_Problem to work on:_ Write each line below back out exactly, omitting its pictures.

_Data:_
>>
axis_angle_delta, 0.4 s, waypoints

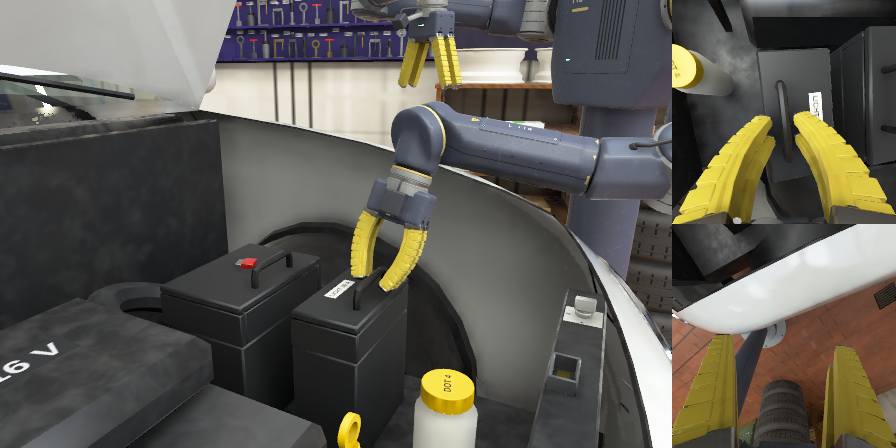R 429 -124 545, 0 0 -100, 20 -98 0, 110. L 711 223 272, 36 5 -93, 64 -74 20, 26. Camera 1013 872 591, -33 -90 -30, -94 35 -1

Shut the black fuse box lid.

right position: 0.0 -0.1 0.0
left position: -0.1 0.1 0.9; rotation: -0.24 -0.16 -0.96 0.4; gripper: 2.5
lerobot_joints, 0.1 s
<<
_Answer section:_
axis_angle_delta, 0.4 s, waypoints

R 429 -124 545, 0 0 -100, 20 -98 0, 110. L 711 223 272, 36 5 -93, 64 -74 20, 26. Camera 1013 872 591, -33 -90 -30, -94 35 -1

Shut the black fuse box lid.

right position: 0.0 -0.1 0.0
left position: -0.1 0.1 0.9; rotation: -0.24 -0.16 -0.96 0.4; gripper: 2.5
lerobot_joints, 0.1 s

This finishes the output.